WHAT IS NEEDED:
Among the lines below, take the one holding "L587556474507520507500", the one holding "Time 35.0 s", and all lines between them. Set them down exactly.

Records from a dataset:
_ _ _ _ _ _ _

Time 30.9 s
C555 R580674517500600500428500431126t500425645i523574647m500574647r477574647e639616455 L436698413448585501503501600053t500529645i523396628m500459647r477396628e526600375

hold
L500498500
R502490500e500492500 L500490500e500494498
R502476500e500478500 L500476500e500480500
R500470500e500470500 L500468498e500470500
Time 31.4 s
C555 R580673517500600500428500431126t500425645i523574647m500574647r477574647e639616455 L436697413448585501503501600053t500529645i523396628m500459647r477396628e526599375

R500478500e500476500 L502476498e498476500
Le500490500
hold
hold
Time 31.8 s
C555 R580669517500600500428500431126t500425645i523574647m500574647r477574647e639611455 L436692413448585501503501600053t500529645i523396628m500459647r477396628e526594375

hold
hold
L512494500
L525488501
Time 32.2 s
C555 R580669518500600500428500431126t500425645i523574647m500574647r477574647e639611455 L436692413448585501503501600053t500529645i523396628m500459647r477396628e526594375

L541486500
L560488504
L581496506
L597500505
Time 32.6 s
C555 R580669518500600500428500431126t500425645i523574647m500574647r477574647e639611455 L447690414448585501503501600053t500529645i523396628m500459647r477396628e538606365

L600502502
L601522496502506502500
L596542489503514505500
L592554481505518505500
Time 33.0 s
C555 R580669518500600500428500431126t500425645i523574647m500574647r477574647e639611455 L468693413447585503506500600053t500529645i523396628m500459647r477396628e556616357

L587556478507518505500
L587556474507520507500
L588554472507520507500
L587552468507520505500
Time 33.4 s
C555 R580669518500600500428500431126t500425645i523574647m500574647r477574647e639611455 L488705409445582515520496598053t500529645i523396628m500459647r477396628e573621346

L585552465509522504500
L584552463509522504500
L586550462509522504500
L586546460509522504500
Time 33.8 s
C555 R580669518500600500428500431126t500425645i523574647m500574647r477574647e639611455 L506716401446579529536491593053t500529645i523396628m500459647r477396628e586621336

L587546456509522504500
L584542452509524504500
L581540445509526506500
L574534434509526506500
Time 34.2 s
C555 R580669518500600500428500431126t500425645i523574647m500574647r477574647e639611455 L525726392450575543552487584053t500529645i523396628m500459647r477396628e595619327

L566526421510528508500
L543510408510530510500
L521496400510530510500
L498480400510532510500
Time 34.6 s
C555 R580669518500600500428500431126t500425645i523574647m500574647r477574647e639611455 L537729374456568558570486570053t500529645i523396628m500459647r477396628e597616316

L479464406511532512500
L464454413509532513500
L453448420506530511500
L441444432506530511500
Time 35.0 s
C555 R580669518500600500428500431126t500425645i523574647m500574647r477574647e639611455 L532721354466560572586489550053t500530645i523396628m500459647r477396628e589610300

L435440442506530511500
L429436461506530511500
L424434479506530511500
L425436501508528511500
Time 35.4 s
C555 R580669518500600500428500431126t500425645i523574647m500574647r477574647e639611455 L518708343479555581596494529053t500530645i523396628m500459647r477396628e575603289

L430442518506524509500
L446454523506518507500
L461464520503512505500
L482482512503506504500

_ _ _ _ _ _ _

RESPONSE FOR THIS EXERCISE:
L587556474507520507500
L588554472507520507500
L587552468507520505500
Time 33.4 s
C555 R580669518500600500428500431126t500425645i523574647m500574647r477574647e639611455 L488705409445582515520496598053t500529645i523396628m500459647r477396628e573621346

L585552465509522504500
L584552463509522504500
L586550462509522504500
L586546460509522504500
Time 33.8 s
C555 R580669518500600500428500431126t500425645i523574647m500574647r477574647e639611455 L506716401446579529536491593053t500529645i523396628m500459647r477396628e586621336

L587546456509522504500
L584542452509524504500
L581540445509526506500
L574534434509526506500
Time 34.2 s
C555 R580669518500600500428500431126t500425645i523574647m500574647r477574647e639611455 L525726392450575543552487584053t500529645i523396628m500459647r477396628e595619327

L566526421510528508500
L543510408510530510500
L521496400510530510500
L498480400510532510500
Time 34.6 s
C555 R580669518500600500428500431126t500425645i523574647m500574647r477574647e639611455 L537729374456568558570486570053t500529645i523396628m500459647r477396628e597616316

L479464406511532512500
L464454413509532513500
L453448420506530511500
L441444432506530511500
Time 35.0 s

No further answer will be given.